Les premiers véhicules fabriqués en Chine sont arrivés au Canada en mai, après l’autorisation de l’entrée de milliers de ces véhicules à un tarif douanier préférentiel par le Premier ministre Mark Carney en janvier.
Plus de 2900 véhicules électriques (VE) fabriqués en Chine sont arrivés au Canada au cours du mois de mai, selon les données d’Affaires mondiales Canada. En 2024, le Canada imposait des droits de douane de 100% sur les VE chinois. Mais depuis une volte-face d’Ottawa, l’importation de 49 000 VE fabriqués en Chine et imposés de droits de douane de 6,1% par année est autorisée. Ottawa a imposé un quota maximal de 24 500 voitures sur une période de six mois.
Au même moment, une note de service de Sécurité publique Canada appelle les Canadiens à être conscients des risques que posent ces véhicules pour la sécurité et la confidentialité. La note, obtenue par La Presse canadienne, explique qu’en vertu de la Loi sur l’accès à l’information, le Canada doit diversifier son économie pour s’adapter à un contexte géopolitique changeant – une étape essentielle pour garantir sa souveraineté économique.
« Parallèlement, l’ouverture de nos marchés à de nouveaux acteurs peut amplifier la présence de fournisseurs à haut risque. Les véhicules connectés, à l’instar d’autres appareils intelligents ou connectés à Internet, recueillent d’importantes quantités de données sur les Canadiens, lesquelles peuvent avoir une valeur en matière de renseignement, » précise la note.
Ainsi, un accès non autorisé aux données et aux systèmes des véhicules connectés pourrait servir à établir des habitudes de vie ou à surveiller des sites sensibles.
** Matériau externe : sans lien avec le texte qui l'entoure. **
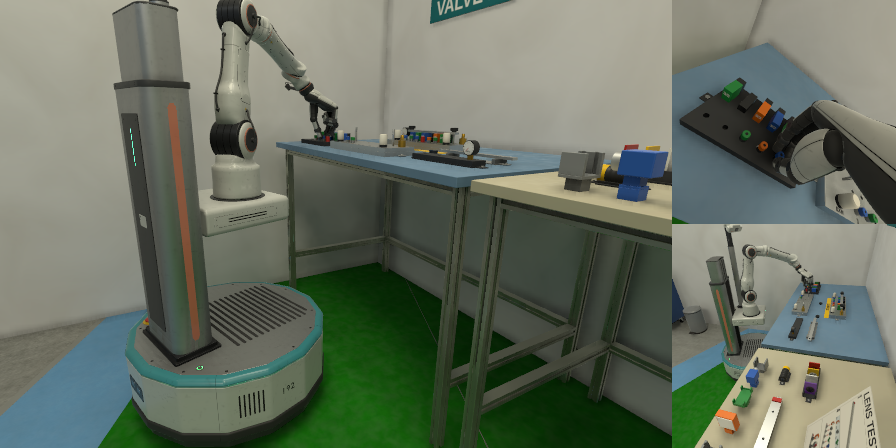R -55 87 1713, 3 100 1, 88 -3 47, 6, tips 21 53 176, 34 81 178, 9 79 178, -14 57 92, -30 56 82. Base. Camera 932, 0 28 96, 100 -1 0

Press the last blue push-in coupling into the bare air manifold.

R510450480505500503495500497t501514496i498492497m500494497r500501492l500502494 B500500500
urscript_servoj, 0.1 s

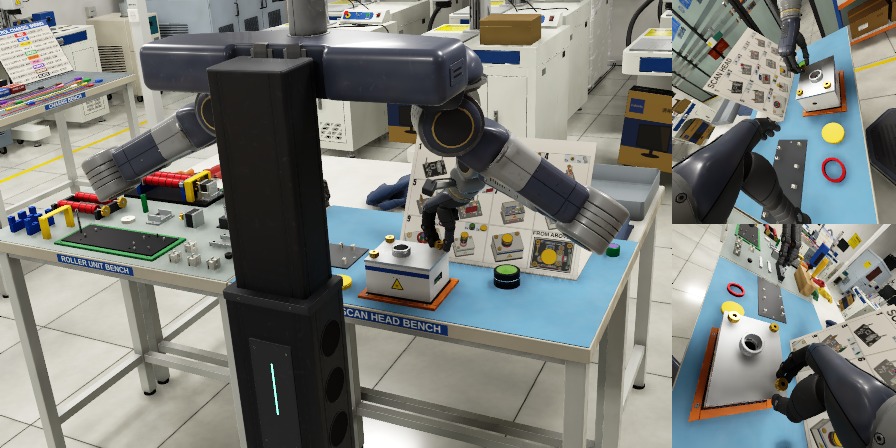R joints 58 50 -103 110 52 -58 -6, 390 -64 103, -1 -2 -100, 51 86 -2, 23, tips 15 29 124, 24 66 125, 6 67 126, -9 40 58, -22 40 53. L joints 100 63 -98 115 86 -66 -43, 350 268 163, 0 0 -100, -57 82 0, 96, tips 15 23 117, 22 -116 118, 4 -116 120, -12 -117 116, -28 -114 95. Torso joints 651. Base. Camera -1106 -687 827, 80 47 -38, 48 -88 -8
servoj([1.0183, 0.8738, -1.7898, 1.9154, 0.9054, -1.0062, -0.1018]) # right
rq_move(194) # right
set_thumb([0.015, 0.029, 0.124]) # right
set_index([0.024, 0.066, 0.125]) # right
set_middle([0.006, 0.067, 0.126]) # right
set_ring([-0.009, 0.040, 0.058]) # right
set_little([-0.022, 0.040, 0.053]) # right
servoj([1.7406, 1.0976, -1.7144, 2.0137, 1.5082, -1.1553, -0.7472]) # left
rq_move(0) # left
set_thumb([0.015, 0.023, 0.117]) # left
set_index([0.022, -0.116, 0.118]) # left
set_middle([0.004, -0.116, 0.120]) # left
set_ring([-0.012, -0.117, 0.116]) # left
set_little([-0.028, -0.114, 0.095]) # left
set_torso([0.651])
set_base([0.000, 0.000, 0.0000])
Le document interne souligne que les entreprises canadiennes doivent se conformer à la loi fédérale sur la protection des renseignements personnels ou à ses équivalents provinciaux, qui encadrent la collecte, l’utilisation et la communication des renseignements personnels.
La première livraison du modèle Lotus de Geely est prévue en juillet, suivie peu après par celles de Chery et BYD. L’accord conclu entre Ottawa et Pékin autorisant l’importation de ces véhicules ouvre la voie aux voitures électriques chinoises en Amérique du Nord. Le Canada a accepté cette mesure en réponse à la montée des tensions avec les États-Unis sous la présidence de Trump.
Le Premier ministre du Canada, Mark Carney s’est montré particulièrement loquace quant à sa stratégie visant à réduire la dépendance du Canada envers les États-Unis. Il a notamment appelé les puissances moyennes à s’unir face à ce qui est de plus en plus perçu comme un ordre international défaillant.
Cette situation est largement imputable à la rhétorique agressive de l’administration Trump à l’encontre d’un pays qui a toujours été l’un des plus proches partenaires de Washington. La décision de Mark Carney concernant les véhicules électriques s’inscrit dans le cadre d’une politique commerciale plus indépendante, et la Chine est plus que ravie de répondre à cette demande.
Il s’agit d’une formidable opportunité pour la Chine de s’implanter durablement sur le plus grand marché mondial de véhicules électriques, du moins en termes de chiffre d’affaires. Cela pourrait également constituer une porte d’entrée détournée vers le marché américain, que les constructeurs chinois de véhicules électriques ont publiquement déclaré vouloir conquérir.
Déjà présents au Mexique et sur le point d’être commercialisés au Canada, les véhicules électriques chinois sont désormais bien positionnés pour s’implanter également aux États-Unis.